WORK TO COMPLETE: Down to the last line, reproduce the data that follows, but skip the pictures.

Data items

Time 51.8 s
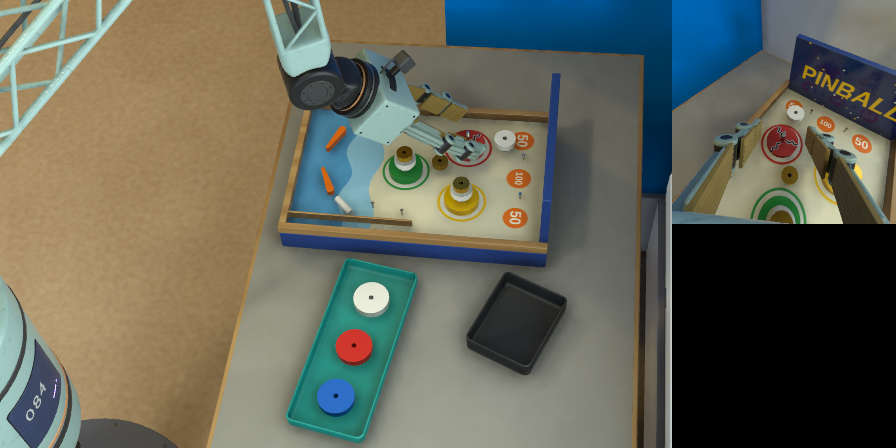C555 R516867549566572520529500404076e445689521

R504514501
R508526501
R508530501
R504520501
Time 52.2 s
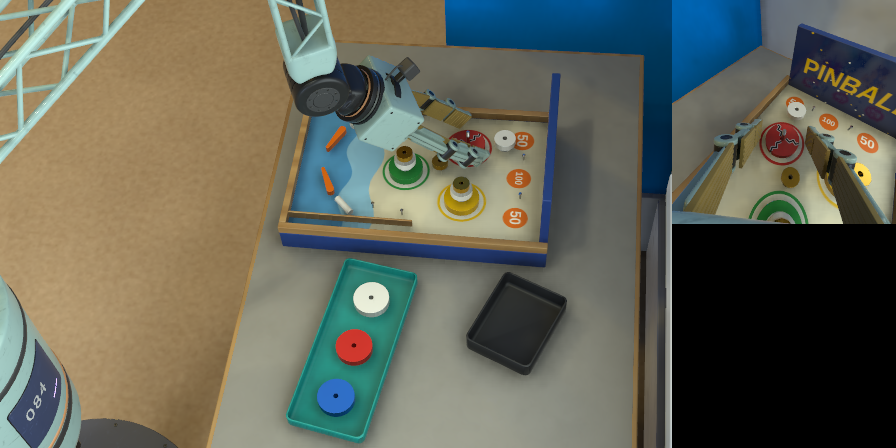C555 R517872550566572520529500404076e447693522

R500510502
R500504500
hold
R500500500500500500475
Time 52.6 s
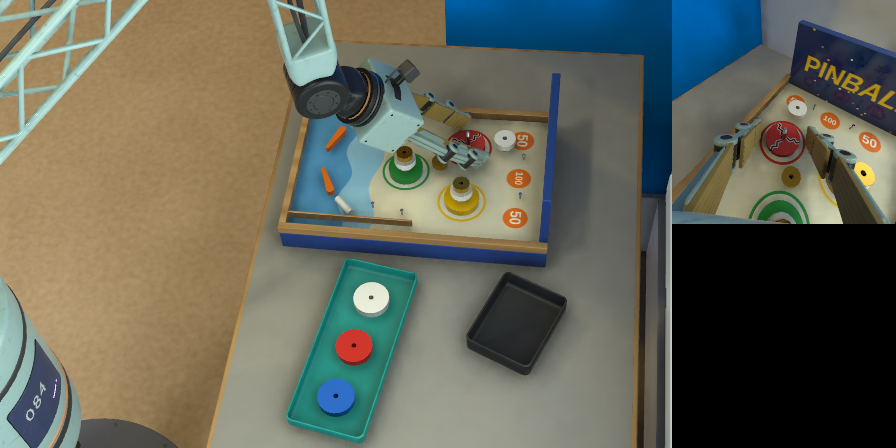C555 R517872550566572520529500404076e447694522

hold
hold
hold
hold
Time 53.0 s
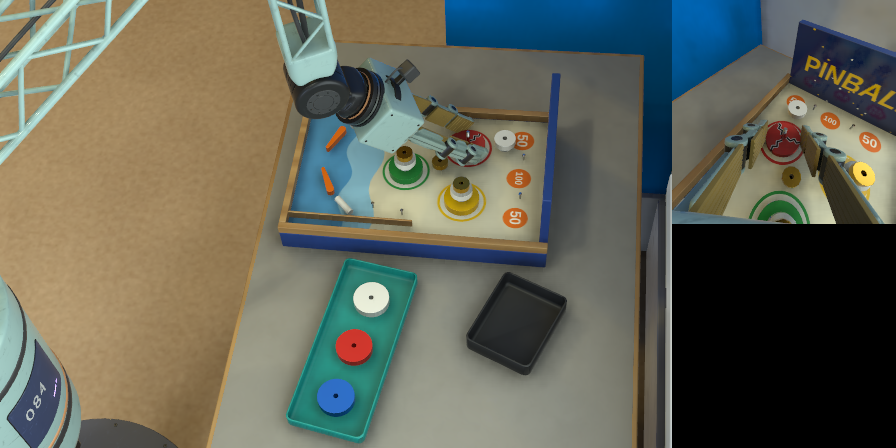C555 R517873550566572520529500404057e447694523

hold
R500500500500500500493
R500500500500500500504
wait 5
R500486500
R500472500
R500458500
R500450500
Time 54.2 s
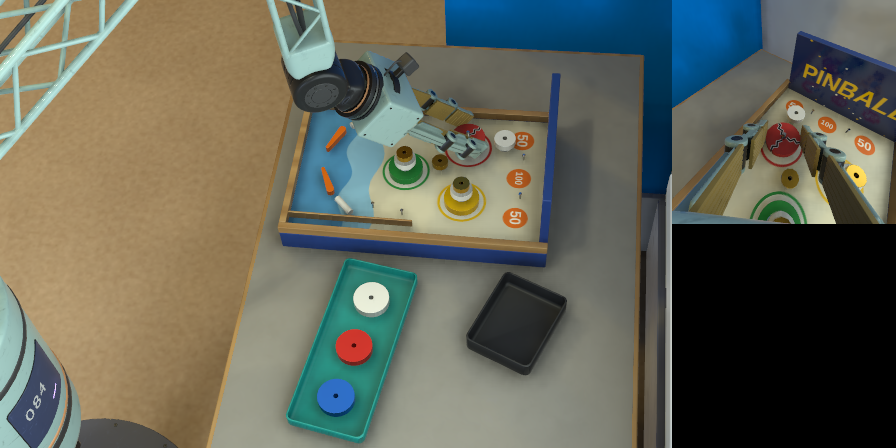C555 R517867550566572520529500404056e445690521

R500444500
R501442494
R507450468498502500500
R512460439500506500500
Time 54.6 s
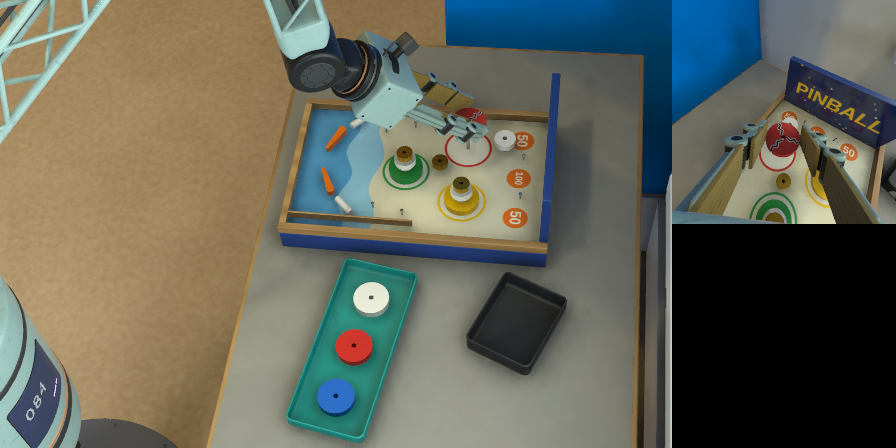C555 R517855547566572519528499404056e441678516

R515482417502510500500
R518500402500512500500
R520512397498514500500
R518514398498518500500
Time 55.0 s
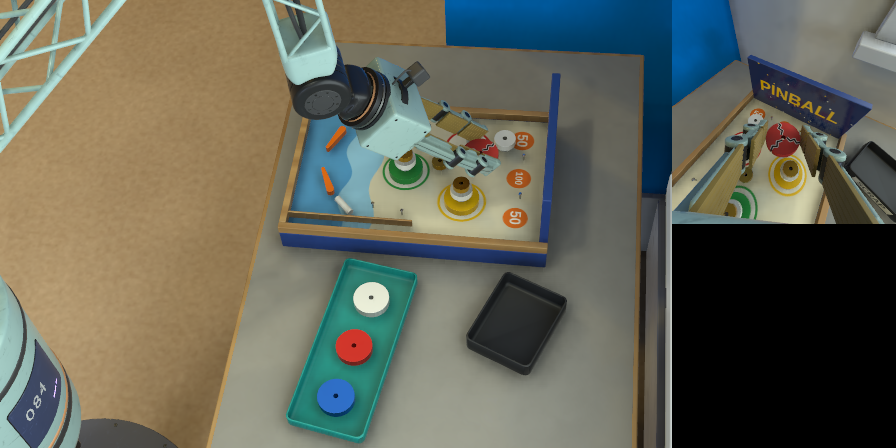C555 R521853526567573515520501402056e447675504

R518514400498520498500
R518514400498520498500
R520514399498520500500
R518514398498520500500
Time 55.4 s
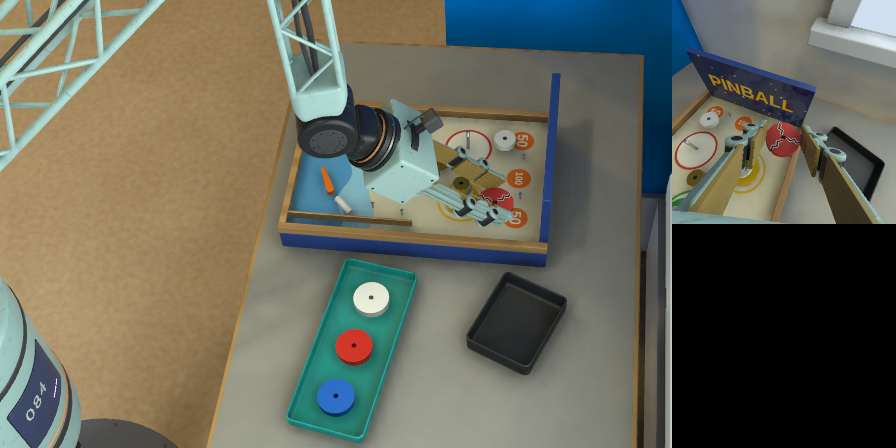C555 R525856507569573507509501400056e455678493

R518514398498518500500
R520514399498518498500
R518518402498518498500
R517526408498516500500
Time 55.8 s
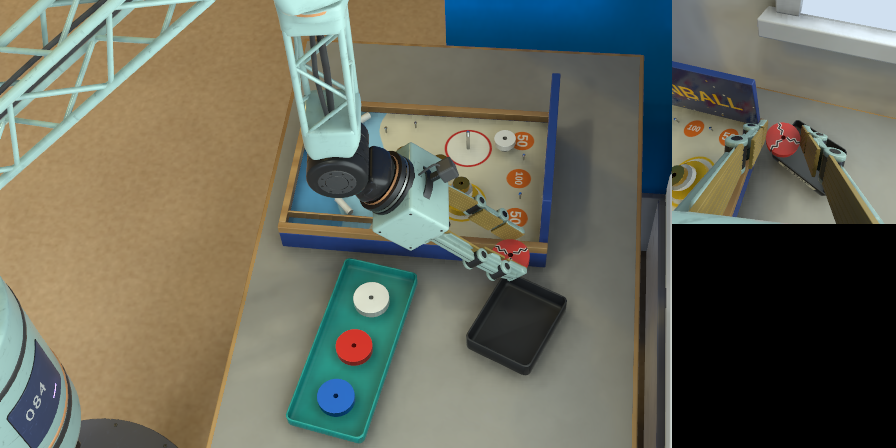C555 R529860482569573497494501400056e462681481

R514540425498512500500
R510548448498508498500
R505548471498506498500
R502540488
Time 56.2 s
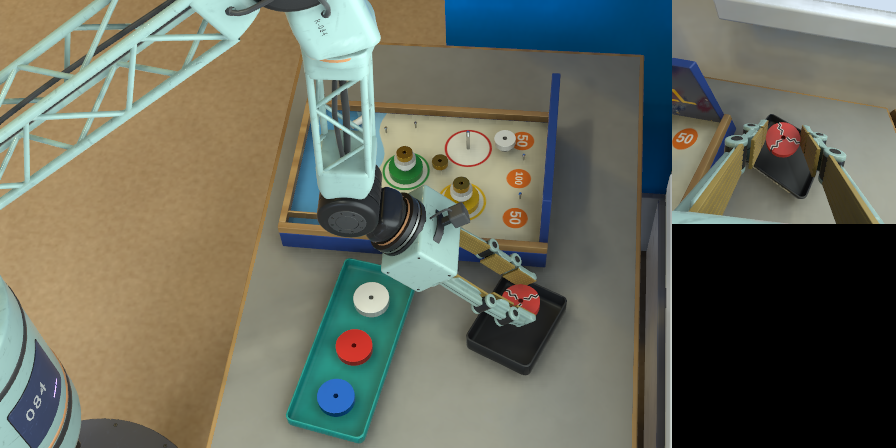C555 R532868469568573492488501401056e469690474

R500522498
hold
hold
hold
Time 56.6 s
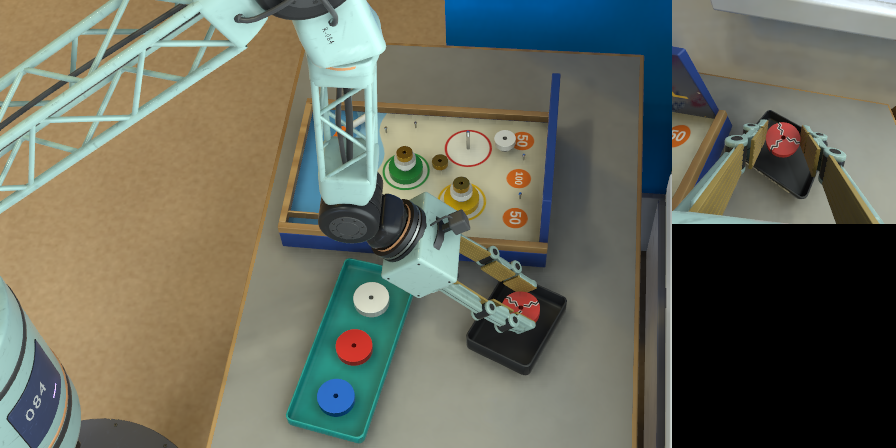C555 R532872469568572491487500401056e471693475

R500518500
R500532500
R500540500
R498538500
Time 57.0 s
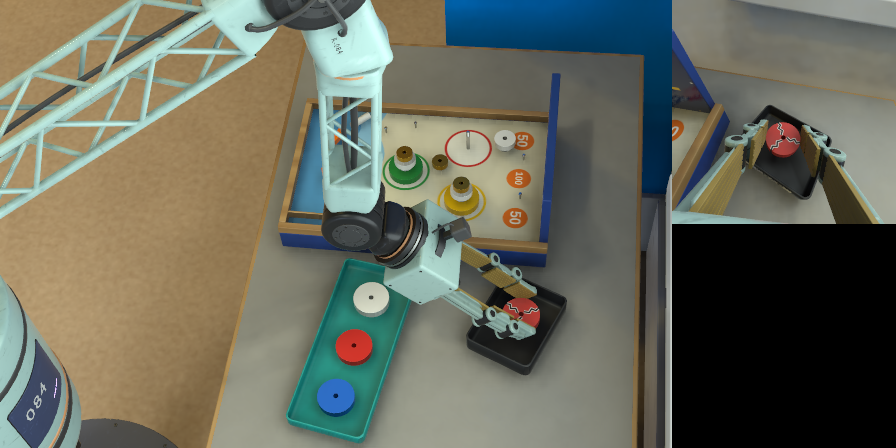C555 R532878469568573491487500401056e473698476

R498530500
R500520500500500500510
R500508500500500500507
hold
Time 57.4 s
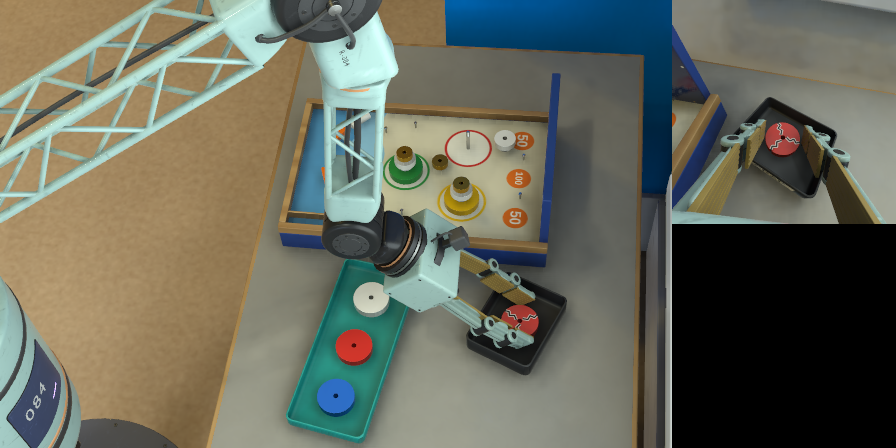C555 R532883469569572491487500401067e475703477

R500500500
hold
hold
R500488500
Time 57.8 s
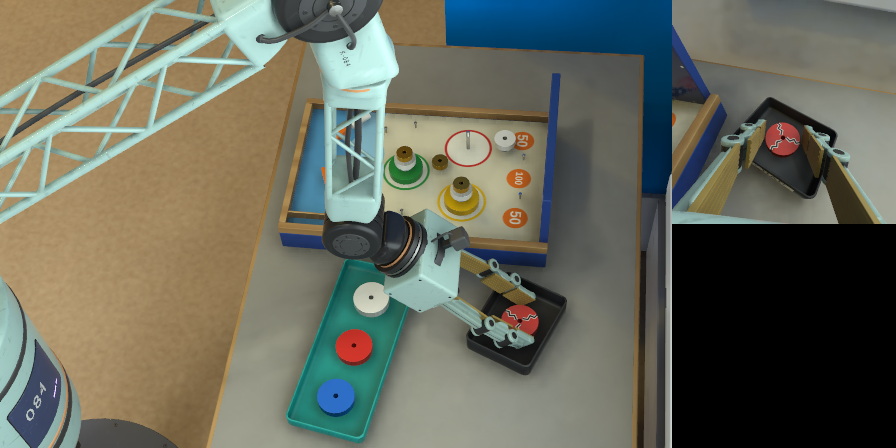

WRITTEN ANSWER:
Time 51.8 s
C555 R516867549566572520529500404076e445689521

R504514501
R508526501
R508530501
R504520501
Time 52.2 s
C555 R517872550566572520529500404076e447693522

R500510502
R500504500
hold
R500500500500500500475
Time 52.6 s
C555 R517872550566572520529500404076e447694522

hold
hold
hold
hold
Time 53.0 s
C555 R517873550566572520529500404057e447694523

hold
R500500500500500500493
R500500500500500500504
wait 5
R500486500
R500472500
R500458500
R500450500
Time 54.2 s
C555 R517867550566572520529500404056e445690521

R500444500
R501442494
R507450468498502500500
R512460439500506500500
Time 54.6 s
C555 R517855547566572519528499404056e441678516

R515482417502510500500
R518500402500512500500
R520512397498514500500
R518514398498518500500
Time 55.0 s
C555 R521853526567573515520501402056e447675504

R518514400498520498500
R518514400498520498500
R520514399498520500500
R518514398498520500500
Time 55.4 s
C555 R525856507569573507509501400056e455678493

R518514398498518500500
R520514399498518498500
R518518402498518498500
R517526408498516500500
Time 55.8 s
C555 R529860482569573497494501400056e462681481

R514540425498512500500
R510548448498508498500
R505548471498506498500
R502540488
Time 56.2 s
C555 R532868469568573492488501401056e469690474

R500522498
hold
hold
hold
Time 56.6 s
C555 R532872469568572491487500401056e471693475

R500518500
R500532500
R500540500
R498538500
Time 57.0 s
C555 R532878469568573491487500401056e473698476

R498530500
R500520500500500500510
R500508500500500500507
hold
Time 57.4 s
C555 R532883469569572491487500401067e475703477

R500500500
hold
hold
R500488500
Time 57.8 s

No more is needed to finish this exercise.